Desconectou a internet, encerrou o Windows, fechou a tampa de seu novo notebook, desligou-o da tomada. "Podia chover" pensou. Embora fosse bastante moderno para sua idade, tinha 82 anos, se dava ao luxo de suas manias de velho.
Sempre andava de guarda chuva, desligava todos os equipamentos das tomadas antes de dormir, exceto a geladeira, embora uma tempestade em 1968 tivesse queimado a de sua casa, tomava vários, muitos remédios todos os dias. Tantos que já nem se lembrava para que eram...
Mantinha um ritual matinal de levantar-se, alongar-se, despir-se, vestir-se, lavar-se e tomar o desjejum.
Era um velhinho simpático, sorridente, antenado como diziam-lhe os netos. Inclusive fora Marcos, filho de Janete, sua filha mais velha, que lhe dera o pequeno computador e lhe ensinara a "navegar na internet".
Foi com uma frase de Fernando Pessoa que Marcos convenceu o avô a se render aos recursos da rede: "Navegar é preciso...". Depois desse digamos, trocadilo, cairam na gargalhada e o vovô se deixou levar pela paciência e doçura do neto mais querido!
Após olhar no relógio, que apontava meia noite passada, seu Antonio decidiu deitar-se. A internet lhe prendera a atenção mais tempo que pretendia. Precisava dormir.
Deitado em sua confortável cama, seu Antonio pensava na juventude atual, e em sua própria, sem internet mas com tantos bailes e cafés, damas elegantes, galanteios discretos, belas músicas e românticas serenatas.
Nos atuais dias a bendita internet substituira tudo isso.
De repente sentiu-se só. Muito só. Já não tinha mais seus amigos de infância, de juventude para com quem conversar. A maioria havia morrido ou estavam bastante debilitados. Ele mesmo, apesar de ter dedicado sua vida à hábitos saudáveis, já não tinha mais o mesmo "pique".
Os netos lhe traziam muita alegria. Haviam os pequeninos para quem contava histórias e fazia ninar. E havia os grandes como Marcos que lhe ensinava tantas coisa e com ele aprendia tantas outras.

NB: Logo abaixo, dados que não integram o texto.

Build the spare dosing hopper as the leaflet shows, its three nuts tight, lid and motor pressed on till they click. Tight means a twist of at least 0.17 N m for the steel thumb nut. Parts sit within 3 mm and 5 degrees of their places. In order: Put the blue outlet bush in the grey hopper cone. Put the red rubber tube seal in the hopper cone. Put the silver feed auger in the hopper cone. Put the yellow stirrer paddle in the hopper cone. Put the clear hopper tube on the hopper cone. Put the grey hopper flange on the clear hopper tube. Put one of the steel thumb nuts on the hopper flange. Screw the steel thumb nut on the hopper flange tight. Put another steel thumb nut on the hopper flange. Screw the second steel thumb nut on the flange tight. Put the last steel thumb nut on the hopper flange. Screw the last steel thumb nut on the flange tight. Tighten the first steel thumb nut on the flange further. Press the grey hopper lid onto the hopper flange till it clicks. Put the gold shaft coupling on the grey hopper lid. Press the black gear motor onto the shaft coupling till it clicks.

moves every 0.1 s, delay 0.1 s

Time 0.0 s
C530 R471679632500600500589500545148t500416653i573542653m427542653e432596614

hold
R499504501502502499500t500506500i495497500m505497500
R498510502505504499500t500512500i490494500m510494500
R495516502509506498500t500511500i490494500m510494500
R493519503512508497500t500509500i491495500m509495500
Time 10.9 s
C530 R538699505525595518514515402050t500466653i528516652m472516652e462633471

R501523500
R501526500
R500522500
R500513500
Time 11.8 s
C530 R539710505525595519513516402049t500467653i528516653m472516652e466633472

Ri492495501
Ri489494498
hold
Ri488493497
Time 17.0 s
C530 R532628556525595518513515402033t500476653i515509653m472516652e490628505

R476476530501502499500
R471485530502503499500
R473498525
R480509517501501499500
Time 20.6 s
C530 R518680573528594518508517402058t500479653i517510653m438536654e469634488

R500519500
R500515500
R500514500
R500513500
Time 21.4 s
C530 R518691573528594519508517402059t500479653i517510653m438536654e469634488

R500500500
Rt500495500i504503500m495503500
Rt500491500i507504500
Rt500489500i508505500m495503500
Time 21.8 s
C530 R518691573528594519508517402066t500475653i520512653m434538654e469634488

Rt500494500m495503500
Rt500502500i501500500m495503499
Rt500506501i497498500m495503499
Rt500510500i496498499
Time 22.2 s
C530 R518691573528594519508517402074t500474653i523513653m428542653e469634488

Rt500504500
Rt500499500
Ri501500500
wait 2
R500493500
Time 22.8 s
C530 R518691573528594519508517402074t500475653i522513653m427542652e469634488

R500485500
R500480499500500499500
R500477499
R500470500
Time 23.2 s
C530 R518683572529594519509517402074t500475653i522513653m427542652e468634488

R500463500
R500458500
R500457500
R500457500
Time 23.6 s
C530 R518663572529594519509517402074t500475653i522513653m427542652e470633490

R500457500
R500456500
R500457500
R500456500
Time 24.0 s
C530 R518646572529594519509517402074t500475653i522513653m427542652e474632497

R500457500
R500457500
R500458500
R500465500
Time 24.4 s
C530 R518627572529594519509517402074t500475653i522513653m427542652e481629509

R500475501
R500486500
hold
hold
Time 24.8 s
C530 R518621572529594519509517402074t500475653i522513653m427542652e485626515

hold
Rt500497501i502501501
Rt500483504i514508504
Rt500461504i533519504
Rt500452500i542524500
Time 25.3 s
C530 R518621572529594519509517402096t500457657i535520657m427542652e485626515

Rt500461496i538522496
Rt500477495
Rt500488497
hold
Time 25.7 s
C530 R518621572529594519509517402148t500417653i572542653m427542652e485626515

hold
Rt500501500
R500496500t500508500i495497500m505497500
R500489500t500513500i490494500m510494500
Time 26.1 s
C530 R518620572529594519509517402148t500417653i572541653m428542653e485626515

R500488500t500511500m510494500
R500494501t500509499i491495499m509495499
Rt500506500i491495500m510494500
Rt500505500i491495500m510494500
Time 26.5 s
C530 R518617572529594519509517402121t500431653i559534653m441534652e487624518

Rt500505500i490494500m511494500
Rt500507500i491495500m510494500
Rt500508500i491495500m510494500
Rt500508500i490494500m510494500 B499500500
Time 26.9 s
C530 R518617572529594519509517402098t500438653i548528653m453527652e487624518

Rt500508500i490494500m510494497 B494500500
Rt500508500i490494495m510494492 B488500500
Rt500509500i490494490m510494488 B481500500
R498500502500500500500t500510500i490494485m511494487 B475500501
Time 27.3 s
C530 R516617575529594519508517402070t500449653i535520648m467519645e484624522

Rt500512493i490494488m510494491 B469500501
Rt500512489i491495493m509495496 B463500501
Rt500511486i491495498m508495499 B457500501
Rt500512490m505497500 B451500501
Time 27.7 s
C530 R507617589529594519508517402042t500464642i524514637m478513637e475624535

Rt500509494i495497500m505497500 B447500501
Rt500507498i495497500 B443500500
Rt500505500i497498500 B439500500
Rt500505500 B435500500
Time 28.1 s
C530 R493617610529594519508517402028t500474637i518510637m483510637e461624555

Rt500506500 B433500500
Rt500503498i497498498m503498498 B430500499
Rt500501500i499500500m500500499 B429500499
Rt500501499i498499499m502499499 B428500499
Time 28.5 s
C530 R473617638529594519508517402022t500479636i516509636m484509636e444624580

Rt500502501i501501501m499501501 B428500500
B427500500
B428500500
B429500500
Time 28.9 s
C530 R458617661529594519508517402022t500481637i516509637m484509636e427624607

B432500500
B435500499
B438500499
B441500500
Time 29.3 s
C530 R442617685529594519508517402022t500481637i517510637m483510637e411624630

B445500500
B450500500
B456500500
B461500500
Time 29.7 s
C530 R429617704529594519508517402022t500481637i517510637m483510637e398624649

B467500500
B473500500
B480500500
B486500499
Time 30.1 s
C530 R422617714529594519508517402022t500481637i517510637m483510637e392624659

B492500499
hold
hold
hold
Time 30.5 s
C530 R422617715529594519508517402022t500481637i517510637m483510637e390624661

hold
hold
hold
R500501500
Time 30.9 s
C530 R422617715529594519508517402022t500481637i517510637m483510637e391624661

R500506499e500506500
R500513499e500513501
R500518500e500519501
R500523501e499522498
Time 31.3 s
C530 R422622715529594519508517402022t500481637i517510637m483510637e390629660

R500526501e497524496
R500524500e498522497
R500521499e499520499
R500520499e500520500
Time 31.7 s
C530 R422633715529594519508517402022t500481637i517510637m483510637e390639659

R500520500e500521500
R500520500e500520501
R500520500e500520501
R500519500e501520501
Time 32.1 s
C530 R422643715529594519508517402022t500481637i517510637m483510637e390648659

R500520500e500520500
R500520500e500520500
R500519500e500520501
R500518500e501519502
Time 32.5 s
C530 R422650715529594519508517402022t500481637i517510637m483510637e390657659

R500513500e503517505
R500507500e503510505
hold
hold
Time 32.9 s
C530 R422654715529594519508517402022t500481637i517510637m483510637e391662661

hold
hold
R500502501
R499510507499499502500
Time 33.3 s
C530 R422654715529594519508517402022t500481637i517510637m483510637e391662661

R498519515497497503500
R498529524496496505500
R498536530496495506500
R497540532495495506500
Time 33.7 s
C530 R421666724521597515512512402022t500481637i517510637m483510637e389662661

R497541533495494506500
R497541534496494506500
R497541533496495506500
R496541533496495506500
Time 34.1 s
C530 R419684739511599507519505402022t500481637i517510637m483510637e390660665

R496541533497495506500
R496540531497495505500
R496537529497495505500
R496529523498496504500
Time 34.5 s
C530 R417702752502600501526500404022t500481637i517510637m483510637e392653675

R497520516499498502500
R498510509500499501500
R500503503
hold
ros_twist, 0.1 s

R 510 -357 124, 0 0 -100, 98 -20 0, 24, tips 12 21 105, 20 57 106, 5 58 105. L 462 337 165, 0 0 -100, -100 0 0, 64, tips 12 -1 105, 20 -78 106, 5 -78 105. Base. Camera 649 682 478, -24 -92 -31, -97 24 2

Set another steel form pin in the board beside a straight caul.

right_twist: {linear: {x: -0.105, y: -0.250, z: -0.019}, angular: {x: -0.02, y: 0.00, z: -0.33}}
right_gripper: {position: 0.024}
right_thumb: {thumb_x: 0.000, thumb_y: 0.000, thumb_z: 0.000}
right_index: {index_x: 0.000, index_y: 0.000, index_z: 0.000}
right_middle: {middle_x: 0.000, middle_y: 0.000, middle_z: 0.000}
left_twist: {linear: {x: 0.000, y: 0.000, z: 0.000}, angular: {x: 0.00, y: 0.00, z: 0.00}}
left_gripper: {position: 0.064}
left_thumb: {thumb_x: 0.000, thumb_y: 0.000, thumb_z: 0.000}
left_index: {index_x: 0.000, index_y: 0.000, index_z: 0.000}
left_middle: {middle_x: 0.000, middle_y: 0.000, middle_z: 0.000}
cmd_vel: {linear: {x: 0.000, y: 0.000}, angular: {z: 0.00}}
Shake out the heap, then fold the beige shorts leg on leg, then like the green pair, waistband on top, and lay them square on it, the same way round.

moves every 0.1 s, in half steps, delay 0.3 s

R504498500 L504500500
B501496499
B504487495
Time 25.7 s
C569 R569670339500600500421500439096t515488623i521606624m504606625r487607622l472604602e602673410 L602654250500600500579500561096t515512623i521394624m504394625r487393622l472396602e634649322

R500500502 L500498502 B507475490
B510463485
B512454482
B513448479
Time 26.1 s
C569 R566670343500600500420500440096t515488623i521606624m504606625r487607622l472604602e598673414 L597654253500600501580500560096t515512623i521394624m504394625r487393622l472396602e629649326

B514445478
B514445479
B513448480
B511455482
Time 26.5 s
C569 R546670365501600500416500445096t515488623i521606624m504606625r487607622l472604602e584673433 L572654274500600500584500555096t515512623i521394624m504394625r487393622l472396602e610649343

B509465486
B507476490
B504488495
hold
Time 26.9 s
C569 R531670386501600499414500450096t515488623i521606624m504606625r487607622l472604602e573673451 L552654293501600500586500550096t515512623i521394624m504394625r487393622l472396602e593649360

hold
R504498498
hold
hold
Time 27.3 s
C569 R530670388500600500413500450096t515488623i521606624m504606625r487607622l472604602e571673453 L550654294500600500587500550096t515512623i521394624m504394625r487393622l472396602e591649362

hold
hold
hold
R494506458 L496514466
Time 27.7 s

Os filhos também lhe cercavam de carinhos. Tivera 8 filhos. Todos fruto de um amor incontestável e infinito por sua única namorada e esposa, Vera.
Vera tinha cheiro de rosas e a pela macia como pêssegos maduros. E ele a amava mais que tudo nesta longa vida.
Ela partira há 2 anos e meio. Ele sofreu. A quantidade de remédios aumentou consideravelmente depois de sua morte. Mas seu Antonio era um homem forte e obediente. Seguia a risca o último pedido de sua amada esposa, que lhe disse dias antes de sua passagem. Disse ela: Viva!! E é o que ele fazia.
Há tempos não sentia-se como naquele momento, mas sentia-se só. Desejou partir também e encontrar sua Verita, mas sabia que Deus tinha planos para ele, e que sua hora não havia chegado.
Então era isso. Essa era a tal solidão que jamais havia experimentado em toda sua vida. Ela doia, como a saudade que sentia de sua adorável esposa.
Com esse pensamento e com um sono devastador causado pelos remédios, adormeceu.